SPLIT is one of the Adriatic's most vibrant cities: an exuberant and hectic place full of shouting stall-owners and travellers on the move. At the heart of the city, hemmed in by sprawling estates and a modern harbour, lies the crumbling old town, which grew out of the former palace of the Roman Emperor Diocletian.

The palace remains the central ingredient in the city's urban fabric lived in almost continuously since Roman times, it's gradually been transformed into a warren of houses, tenements, churches and chapels by the various peoples who came to live here after Diocletian's successors had departed. Modern Split is a city of some 220,000 inhabitants, swollen by post-World War II economic migrants and post-1991 refugees - a chaotic sprawl of hastily planned suburbs, where factories and high-rise blocks jangle together out of an undergrowth of discarded building material. As Croatia's second city it's a hotbed of regional pride, and disparagement of Zagreb-dwellers is a frequent, if usually harmless, component of local banter. The city's two big industries -shipbuilding and tourism - suffered immeasurably as a result of war and the economic slump which followed the collapse of communism, and municipal belt-tightening has led to a decline in subsidies for the city's traditionally rich cultural scene.This is more than made up for by the vivacious outdoor life that takes over the streets in all but the coldest and wettest months: as long as the sun is shining, the swish cafes of the waterfront Riva are never short of custom.

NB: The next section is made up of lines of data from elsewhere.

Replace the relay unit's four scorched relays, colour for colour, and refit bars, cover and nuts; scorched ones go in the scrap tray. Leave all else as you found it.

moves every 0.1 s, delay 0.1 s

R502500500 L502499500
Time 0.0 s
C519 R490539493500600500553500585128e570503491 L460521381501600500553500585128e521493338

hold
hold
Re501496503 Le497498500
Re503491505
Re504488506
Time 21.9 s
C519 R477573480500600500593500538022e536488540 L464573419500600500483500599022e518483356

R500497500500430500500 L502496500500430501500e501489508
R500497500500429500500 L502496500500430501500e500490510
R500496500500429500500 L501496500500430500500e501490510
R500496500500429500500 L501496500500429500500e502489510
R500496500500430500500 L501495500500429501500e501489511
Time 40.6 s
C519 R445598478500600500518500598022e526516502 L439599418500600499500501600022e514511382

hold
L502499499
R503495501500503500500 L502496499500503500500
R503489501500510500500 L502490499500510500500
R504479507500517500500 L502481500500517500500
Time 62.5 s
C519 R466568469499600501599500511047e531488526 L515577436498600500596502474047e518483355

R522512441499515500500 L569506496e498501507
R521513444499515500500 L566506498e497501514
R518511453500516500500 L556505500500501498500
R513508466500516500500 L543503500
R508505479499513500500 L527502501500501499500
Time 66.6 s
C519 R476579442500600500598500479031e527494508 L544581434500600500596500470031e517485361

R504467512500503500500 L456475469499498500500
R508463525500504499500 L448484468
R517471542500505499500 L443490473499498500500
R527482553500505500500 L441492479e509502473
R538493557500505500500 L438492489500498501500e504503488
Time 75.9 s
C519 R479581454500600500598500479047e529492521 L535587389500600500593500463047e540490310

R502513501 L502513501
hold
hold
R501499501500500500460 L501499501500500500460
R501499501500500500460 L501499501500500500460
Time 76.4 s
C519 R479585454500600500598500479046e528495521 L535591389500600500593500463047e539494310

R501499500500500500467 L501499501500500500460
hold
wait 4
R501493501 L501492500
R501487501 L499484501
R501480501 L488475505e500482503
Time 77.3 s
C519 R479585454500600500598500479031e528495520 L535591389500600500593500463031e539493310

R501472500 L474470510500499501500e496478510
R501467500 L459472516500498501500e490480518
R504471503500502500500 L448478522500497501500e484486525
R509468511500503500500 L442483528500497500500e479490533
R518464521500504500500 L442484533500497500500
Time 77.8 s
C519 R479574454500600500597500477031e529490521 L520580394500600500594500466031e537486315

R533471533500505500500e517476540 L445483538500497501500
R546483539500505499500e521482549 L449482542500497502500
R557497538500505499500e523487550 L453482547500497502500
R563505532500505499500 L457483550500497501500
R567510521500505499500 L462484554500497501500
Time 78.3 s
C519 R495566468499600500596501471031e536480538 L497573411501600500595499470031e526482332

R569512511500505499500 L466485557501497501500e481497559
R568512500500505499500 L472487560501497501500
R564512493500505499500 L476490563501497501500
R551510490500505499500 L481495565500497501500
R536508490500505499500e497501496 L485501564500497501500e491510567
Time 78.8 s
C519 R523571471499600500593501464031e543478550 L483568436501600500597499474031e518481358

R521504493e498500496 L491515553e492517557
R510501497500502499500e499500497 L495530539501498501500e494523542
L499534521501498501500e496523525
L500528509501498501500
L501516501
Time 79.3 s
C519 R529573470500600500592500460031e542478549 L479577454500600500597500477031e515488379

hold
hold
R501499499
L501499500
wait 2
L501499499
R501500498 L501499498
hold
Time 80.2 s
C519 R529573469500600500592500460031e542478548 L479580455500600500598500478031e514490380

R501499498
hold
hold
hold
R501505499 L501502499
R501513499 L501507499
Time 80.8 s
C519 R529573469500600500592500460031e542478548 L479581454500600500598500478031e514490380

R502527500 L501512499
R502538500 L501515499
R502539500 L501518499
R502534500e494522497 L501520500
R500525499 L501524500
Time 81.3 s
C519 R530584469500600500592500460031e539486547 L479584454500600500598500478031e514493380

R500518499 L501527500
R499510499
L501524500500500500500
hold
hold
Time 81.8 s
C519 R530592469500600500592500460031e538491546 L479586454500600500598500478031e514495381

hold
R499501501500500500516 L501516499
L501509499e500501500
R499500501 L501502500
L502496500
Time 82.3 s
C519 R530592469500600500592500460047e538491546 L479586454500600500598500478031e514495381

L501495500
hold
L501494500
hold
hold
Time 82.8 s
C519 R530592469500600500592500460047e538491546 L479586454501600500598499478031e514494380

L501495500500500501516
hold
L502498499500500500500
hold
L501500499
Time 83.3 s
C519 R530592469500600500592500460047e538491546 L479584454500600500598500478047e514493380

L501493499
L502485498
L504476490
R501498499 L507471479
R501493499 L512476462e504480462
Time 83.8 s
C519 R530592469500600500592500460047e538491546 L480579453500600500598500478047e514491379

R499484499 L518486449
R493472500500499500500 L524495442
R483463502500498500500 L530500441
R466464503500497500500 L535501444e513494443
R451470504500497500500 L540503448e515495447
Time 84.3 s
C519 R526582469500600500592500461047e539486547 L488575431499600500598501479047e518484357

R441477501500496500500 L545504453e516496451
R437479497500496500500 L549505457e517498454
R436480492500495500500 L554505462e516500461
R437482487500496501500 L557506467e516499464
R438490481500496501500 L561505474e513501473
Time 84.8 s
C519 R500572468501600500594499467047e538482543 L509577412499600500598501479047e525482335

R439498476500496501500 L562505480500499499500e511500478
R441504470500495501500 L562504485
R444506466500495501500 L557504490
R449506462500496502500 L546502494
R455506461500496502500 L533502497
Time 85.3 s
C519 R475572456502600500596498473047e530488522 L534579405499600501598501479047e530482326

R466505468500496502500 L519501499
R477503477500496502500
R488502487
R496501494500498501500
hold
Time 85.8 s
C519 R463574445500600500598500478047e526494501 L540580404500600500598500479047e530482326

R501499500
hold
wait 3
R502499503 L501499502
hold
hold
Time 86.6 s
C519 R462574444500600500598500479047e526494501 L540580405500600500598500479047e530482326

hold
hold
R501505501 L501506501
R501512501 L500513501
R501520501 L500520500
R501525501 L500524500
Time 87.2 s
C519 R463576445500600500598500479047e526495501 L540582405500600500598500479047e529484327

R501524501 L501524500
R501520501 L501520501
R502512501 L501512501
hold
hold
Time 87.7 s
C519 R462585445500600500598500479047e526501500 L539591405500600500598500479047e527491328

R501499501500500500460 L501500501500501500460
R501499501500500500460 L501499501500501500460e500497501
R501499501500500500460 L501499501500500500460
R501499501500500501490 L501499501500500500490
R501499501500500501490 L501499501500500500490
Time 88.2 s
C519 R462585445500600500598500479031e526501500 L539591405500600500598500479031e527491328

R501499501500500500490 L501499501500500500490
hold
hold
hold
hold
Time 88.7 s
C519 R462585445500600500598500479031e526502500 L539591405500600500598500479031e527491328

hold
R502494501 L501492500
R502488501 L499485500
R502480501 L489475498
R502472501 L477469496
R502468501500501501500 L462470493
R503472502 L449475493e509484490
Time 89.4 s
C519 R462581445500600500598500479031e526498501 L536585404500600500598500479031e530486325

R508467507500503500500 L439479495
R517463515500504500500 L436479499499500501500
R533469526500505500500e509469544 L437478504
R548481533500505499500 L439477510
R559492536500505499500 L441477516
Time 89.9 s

Not surprisingly, Split is home to one of the more authentic carnival seasons in Croatia - a tradition which has only recently been revived - when masked revellers take over the streets and squares of the old town on the night of Shrove Tuesday and during the weekend before it. Split's other big day is May 7, when the Feast of St Domnius (Sveti Dujam or, more colloquially, Sveti Duje), the city's protector, is celebrated with processions, masses and general festivity. Domnius is also the patron saint of woodwork, and you'll see craftsmen selling chairs, tables, barrels and carvings in Split market on the days surrounding the feast.



The City
Split may be the largest town in Dalmatia, but nearly everything worth seeing is concentrated in the compact old town behind the waterfront Riva, made up in part of the various remains and conversions of Diocletian's Palace itself, and the medieval additions to the west of it.You can walk across this area in about ten minutes, although it would take a lifetime to explore all its nooks and crannies. On either side the old town fades into low-rise suburbs of utilitarian stone houses grouped tightly around narrow alleys — VeliVarog, west of the old town, and Manug, to the east, are the most unspoiled — and, although there are no specific sights, worth a brief wander. West of the city centre, the wooded Marian peninsula commands fine views over the coast and islands from its heights. The best of the beaches are on the north side of Maijan, or east of the ferry dock at Bačvice.